Отделался Паша легко — только нос обморозил.
После этого случая всех заступивших на пост обязали каждые пять минут по громкой связи связываться с КПП. Докладывать, что жив пока.
Меня на «нулевку» не ставят — мои сапоги не пролазят даже в эти универсальные валенки. Да и с самими сапогами беда — замены на новые не нашлось, донашиваю старые, еще в карантине выданные. Подошва вот-вот отвалится.
Тяжелее всех это переносит Сахнюк:
— Вот так вы всегда, москвичи, суки, откашиваете! А мы, блядь, за вас все делать должны, да?! Я — на мороз, а ты в тепле свою жопу держать!..
— Гитлер, заглохни! — вступается за меня Череп. — Просто повезло чуваку… Не хуя завидовать:
Вздохнув, добавляет:
— Мне бы такие ласты: Тоже в дежурке посидел бы: Бля:
Гитлер, хлопнув дверью, убегает на пост менять побелевшего там уже Кицу.
Вечером нас сменяют.
С одной стороны — хорошо. На завтра, по прогнозу, потепление со снегом. А значит — скребок в руки и на плац. И до конца наряда ты с него уже не вылезешь.
С другой стороны, в казарме сегодня тоже не сахар. Из караула должны вернуться Борода с Соломоном. Ладно, если одним только «принеси-подай» обойдется…
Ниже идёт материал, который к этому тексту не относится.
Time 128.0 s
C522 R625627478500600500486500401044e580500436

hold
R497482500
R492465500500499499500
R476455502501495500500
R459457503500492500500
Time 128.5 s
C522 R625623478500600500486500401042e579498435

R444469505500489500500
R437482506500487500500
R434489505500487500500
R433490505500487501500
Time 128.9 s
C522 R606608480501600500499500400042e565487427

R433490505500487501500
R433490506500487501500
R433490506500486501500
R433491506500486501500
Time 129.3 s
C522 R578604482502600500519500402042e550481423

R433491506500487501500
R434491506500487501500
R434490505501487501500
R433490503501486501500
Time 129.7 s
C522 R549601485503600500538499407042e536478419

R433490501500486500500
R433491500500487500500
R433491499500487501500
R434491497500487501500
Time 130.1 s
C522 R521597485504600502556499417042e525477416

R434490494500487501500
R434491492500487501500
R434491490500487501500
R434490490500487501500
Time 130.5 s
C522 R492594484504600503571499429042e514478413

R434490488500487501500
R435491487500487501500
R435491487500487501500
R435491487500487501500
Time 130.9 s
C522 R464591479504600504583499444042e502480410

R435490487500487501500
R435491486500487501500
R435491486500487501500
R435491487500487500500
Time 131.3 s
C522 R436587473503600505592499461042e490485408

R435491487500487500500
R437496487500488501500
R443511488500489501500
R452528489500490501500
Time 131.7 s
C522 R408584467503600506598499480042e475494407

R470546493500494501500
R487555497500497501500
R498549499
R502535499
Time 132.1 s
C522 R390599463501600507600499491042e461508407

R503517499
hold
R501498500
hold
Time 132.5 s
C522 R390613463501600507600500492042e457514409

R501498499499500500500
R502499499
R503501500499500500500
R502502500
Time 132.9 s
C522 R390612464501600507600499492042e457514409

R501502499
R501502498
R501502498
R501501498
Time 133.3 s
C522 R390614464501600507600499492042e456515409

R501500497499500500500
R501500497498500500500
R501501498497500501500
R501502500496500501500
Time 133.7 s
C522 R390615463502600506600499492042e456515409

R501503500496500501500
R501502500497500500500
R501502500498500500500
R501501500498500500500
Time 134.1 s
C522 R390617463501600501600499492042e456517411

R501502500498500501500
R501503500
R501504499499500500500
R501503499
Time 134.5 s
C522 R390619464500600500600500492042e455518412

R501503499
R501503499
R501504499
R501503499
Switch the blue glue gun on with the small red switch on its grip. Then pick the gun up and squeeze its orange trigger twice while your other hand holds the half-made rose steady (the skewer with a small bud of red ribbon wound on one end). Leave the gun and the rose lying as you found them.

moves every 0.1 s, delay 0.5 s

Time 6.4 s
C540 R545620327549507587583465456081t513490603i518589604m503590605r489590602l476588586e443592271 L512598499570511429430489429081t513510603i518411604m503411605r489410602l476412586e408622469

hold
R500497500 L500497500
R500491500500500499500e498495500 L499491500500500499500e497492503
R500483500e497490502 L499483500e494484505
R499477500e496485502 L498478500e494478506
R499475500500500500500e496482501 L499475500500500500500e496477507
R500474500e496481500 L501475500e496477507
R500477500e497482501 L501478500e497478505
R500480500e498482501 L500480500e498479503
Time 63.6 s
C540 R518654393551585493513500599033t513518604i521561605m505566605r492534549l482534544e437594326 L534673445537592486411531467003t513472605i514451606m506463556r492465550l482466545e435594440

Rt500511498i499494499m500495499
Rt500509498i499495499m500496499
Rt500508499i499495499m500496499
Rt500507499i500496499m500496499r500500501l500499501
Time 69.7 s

Едва заходим, дневальный таращит глаза:
— Борода всех взводовских в каптерку созвал! Дуйте туда живо!..
Нас четверо — Череп, Гитлер, Кица и я. Остальные наши в наряде.
С нехорошим чувством стучим в дверь.
Там человек десять. На тюках с бельем сидят наши старые — Борода, Соломон, Дьячко, Пеплов и Самохин. Осенники, во главе с Колбасой, стоят вдоль стеллажей.
Тусклая желтая лампа под потолком. Наледь на окне. Накурено.
Не люблю я такие вот сборища.
— Где ходим, воины?! — замахивается на меня кулаком Борода.
Я пытаюсь припомнить, какие сегодня у нас были залеты.
— Сменились только: Вон, штык-ножи еще даже не сдали:
Борода не слушает. Я вижу, что ему не до нас.
Что-то здесь затевается.
Череп глазами показывает на Соломона.
Тот сидит на одном из тюков, ссутулившись и свесив свои обезьяньи руки до полу. Губа его, и без того вечно отвисшая, теперь разбухла и потемнела. Нос тоже разбит, но кровь уже не идет.
Видок у Соломона тот еще:
Борода собран и внешне спокоен. Лишь глаза блестят и прыгают по нашим лицам.